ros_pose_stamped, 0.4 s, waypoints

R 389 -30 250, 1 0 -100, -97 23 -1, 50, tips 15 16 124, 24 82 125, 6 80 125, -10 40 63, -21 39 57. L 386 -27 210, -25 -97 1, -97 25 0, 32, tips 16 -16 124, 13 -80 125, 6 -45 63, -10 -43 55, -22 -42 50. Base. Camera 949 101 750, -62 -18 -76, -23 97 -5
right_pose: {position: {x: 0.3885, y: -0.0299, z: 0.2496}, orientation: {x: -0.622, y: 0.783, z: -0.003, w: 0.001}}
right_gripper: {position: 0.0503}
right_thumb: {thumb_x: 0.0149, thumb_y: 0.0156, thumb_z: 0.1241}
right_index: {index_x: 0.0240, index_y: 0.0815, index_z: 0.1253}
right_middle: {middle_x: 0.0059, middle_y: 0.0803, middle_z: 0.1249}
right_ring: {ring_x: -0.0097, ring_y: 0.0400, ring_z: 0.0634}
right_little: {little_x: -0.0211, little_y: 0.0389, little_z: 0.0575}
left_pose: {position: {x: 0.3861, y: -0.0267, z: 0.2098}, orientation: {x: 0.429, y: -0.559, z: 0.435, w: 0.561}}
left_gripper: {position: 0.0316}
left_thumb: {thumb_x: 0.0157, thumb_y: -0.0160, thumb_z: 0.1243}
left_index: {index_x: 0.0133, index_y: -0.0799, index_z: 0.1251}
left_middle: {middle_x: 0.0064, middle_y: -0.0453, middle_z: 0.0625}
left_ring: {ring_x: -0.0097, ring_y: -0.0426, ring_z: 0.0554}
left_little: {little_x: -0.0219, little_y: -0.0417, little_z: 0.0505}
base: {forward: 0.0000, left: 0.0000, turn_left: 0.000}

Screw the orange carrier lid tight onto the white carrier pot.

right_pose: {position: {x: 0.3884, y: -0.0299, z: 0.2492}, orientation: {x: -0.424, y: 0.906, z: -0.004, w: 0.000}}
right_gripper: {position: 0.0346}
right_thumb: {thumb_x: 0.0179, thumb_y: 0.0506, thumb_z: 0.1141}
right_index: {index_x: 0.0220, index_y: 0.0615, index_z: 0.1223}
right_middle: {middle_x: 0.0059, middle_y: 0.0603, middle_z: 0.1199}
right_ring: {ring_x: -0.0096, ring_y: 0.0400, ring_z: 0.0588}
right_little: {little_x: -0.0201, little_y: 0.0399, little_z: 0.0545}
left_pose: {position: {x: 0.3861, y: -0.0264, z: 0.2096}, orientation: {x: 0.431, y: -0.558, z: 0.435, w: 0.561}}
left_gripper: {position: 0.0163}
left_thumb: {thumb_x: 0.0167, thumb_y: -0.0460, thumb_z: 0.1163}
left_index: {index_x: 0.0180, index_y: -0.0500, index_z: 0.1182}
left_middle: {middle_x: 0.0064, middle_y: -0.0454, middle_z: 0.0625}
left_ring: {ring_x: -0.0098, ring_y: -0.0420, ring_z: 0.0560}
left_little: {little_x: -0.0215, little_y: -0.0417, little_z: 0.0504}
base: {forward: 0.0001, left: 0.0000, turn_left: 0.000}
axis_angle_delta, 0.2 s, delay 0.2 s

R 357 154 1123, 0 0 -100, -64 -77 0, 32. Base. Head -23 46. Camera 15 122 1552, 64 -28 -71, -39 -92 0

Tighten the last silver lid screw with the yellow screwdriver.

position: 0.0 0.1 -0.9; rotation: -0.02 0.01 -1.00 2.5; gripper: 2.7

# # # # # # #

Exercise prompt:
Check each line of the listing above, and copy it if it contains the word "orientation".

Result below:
right_pose: {position: {x: 0.3885, y: -0.0299, z: 0.2496}, orientation: {x: -0.622, y: 0.783, z: -0.003, w: 0.001}}
left_pose: {position: {x: 0.3861, y: -0.0267, z: 0.2098}, orientation: {x: 0.429, y: -0.559, z: 0.435, w: 0.561}}
right_pose: {position: {x: 0.3884, y: -0.0299, z: 0.2492}, orientation: {x: -0.424, y: 0.906, z: -0.004, w: 0.000}}
left_pose: {position: {x: 0.3861, y: -0.0264, z: 0.2096}, orientation: {x: 0.431, y: -0.558, z: 0.435, w: 0.561}}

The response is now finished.